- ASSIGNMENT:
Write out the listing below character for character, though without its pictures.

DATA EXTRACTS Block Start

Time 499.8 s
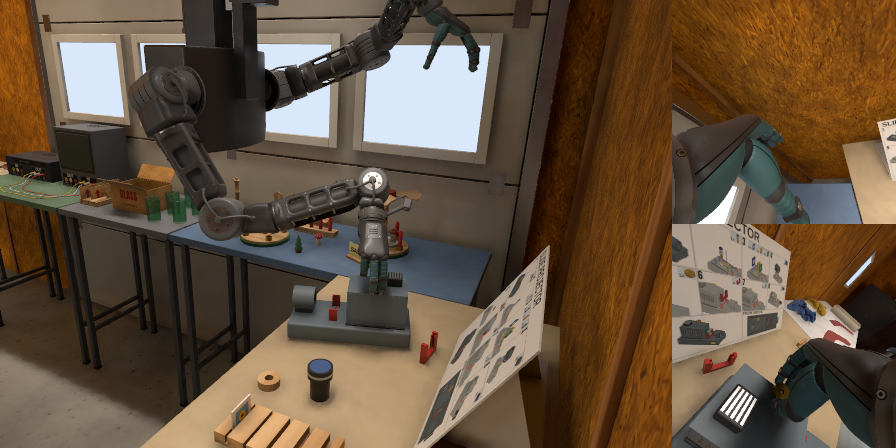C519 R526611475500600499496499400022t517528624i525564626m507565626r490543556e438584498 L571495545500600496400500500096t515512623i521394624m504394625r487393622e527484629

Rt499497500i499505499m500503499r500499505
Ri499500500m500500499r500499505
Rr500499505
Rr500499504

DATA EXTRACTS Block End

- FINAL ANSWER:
Time 499.8 s
C519 R526611475500600499496499400022t517528624i525564626m507565626r490543556e438584498 L571495545500600496400500500096t515512623i521394624m504394625r487393622e527484629

Rt499497500i499505499m500503499r500499505
Ri499500500m500500499r500499505
Rr500499505
Rr500499504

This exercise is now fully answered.